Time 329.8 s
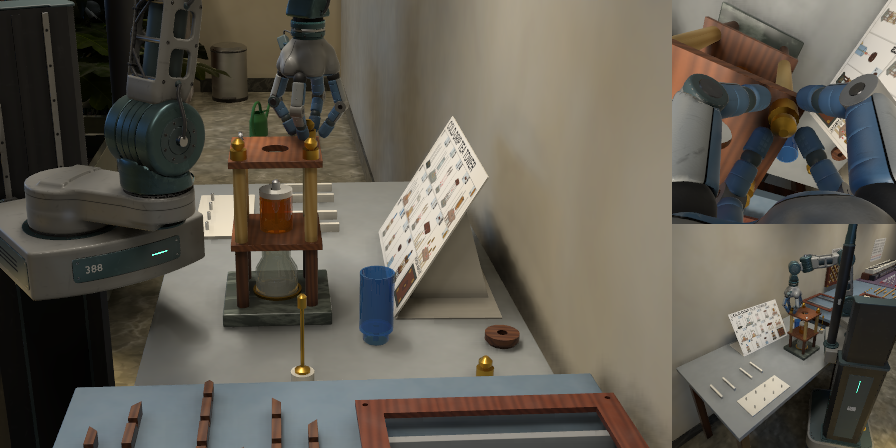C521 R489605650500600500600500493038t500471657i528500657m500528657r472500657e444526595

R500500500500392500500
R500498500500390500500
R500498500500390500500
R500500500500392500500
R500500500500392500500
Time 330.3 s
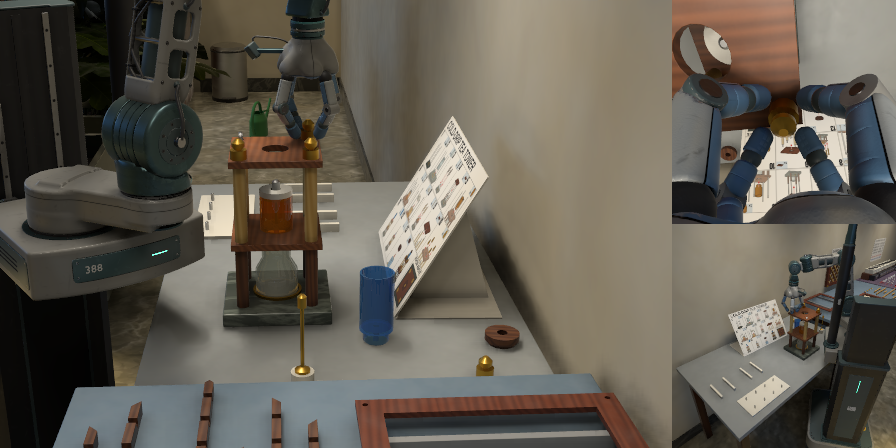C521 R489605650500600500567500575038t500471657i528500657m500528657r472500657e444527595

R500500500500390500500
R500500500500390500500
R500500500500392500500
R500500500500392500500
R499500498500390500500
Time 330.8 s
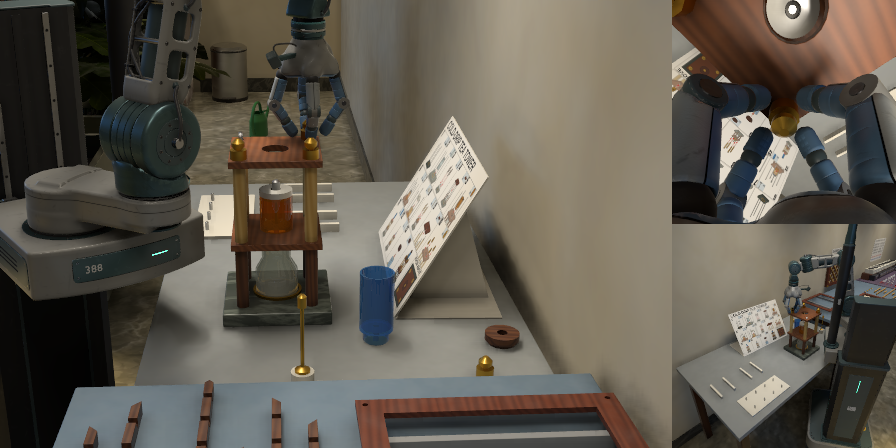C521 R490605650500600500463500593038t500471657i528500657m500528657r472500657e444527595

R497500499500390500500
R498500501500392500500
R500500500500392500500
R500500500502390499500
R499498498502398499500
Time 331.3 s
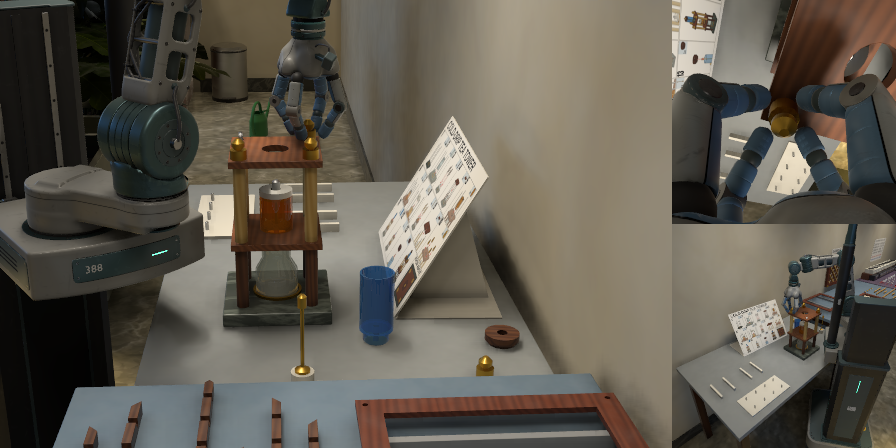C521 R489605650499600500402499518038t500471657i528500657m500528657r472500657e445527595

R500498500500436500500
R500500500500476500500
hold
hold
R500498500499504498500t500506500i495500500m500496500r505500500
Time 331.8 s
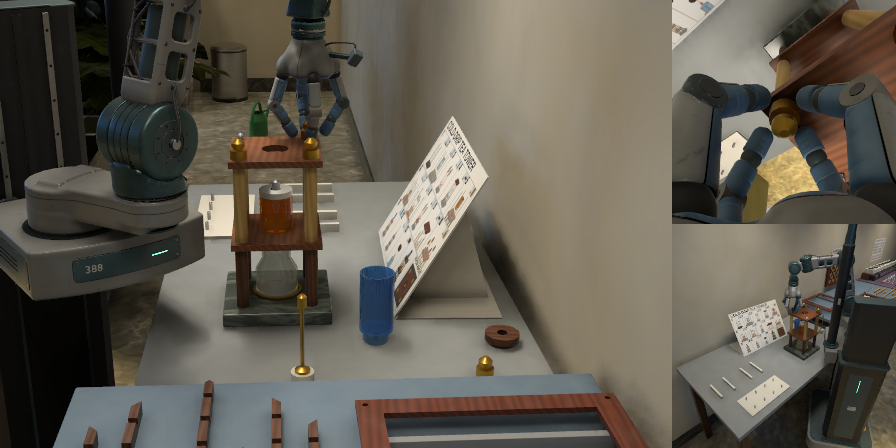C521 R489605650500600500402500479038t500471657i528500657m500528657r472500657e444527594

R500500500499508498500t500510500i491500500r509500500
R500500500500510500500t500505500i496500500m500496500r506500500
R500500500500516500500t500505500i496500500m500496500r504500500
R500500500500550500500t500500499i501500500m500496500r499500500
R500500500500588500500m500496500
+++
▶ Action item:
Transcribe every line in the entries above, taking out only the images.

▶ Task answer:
Time 329.8 s
C521 R489605650500600500600500493038t500471657i528500657m500528657r472500657e444526595

R500500500500392500500
R500498500500390500500
R500498500500390500500
R500500500500392500500
R500500500500392500500
Time 330.3 s
C521 R489605650500600500567500575038t500471657i528500657m500528657r472500657e444527595

R500500500500390500500
R500500500500390500500
R500500500500392500500
R500500500500392500500
R499500498500390500500
Time 330.8 s
C521 R490605650500600500463500593038t500471657i528500657m500528657r472500657e444527595

R497500499500390500500
R498500501500392500500
R500500500500392500500
R500500500502390499500
R499498498502398499500
Time 331.3 s
C521 R489605650499600500402499518038t500471657i528500657m500528657r472500657e445527595

R500498500500436500500
R500500500500476500500
hold
hold
R500498500499504498500t500506500i495500500m500496500r505500500
Time 331.8 s
C521 R489605650500600500402500479038t500471657i528500657m500528657r472500657e444527594

R500500500499508498500t500510500i491500500r509500500
R500500500500510500500t500505500i496500500m500496500r506500500
R500500500500516500500t500505500i496500500m500496500r504500500
R500500500500550500500t500500499i501500500m500496500r499500500
R500500500500588500500m500496500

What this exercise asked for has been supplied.